Within weeks, however, France’s conduct of foreign policy may enter an uncertain, and even turbulent, period that could call such commitments into question. This is because of Mr Macron’s unexpected decision to call a snap parliamentary election, to be held on June 30th and July 7th An Ifop poll on June 24th confirmed the strong lead for Marine Le Pen’s National Rally (RN), on 36%, followed by the left-wing alliance, New Popular Front (NFP), on 29.5%. Mr Macron’s pro-European centrist grouping is stuck in third place, with 20%.
The French president could end up a diminished figure in diplomatic affairs, overshadowed by a Eurosceptic or NATO-sceptic government, comprising parties with historical ties to Russia. On June 23rd a group of 170 (anonymous) French diplomats warned in Le Monde of the particular dangers of a hard-right victory: “Our adversaries will read the victory of the extreme right as a weakening of France and an invitation: to interference in our national politics, to aggression against Europe, including militarily.”
On the hard right, the election campaign has in fact moderated some of its formerly radical positions. Ms Le Pen has long ditched her most Eurosceptic proposals, such as pulling France out of the euro, or advocating Frexit. She now advocates a “different” Europe, which would be an “alliance of nations” in which countries control more of their affairs (and France gets a rebate). The RN leader has denounced Russia’s invasion of Ukraine, and her party has paid back a €9m campaign-finance loan it took from a Russian bank with links to the Kremlin.
In recent days Jordan Bardella, her 28-year-old protégé and nominee for the job of prime minister, has rowed back on other former diplomatic pledges, too.
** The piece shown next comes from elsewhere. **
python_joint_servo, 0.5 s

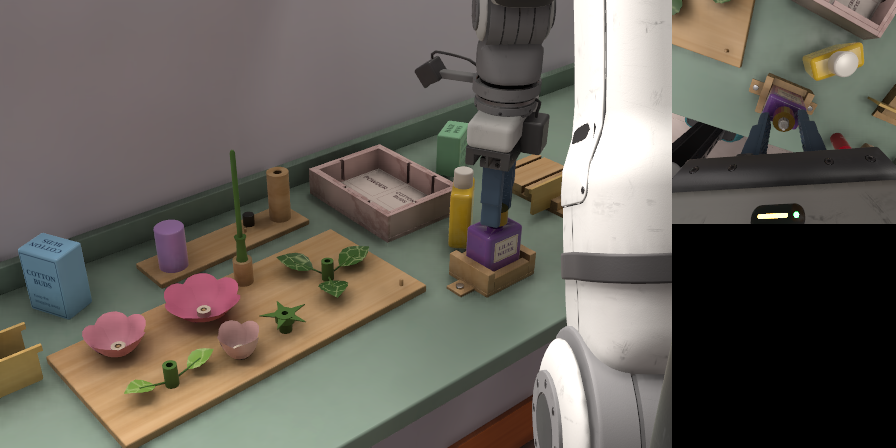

While Russia is at war with Ukraine, he says, his party would no longer advocate France’s exit from NATO’s integrated military command. Speaking in Paris on June 24th Mr Bardella announced that he would respect the military budget for 2024-30. That will please the French armed forces.
The party’s underlying instincts, however, could still mark a distinct break. One reason is the party’s many Russia links. In a television documentary in 2022 Jean-Luc Schaffhauser, a former party Euro-MP, who says he negotiated the party’s bank loan, said: “The interest for the Russians was to find Western allies.” At times, party figures sound as if they are reading from a Moscow script. A group of them took part in the “monitoring” of Russian elections. At a parliamentary hearing in 2023 Ms Le Pen defended the referendum held in Crimea after Russia annexed the Ukrainian territory in 2014, and argued that “Russian paranoia” about NATO on its borders should be “taken into account”.
Indeed the RN is unapologetic about its hostility to Ukrainian membership of either NATO or the EU, both of which Mr Macron supports. “We support Ukraine, that’s very clear,” says Laurent Jacobelli, an RN leader. But, he says, the party does not want to be drawn into an Article Five (mutual-defence) commitment: “We don’t want world war three.” Mr Bardella has also ruled out sending any troops to Ukraine, something Mr Macron has refused to exclude, or continuing to supply it with long-range missiles that can reach Russian soil.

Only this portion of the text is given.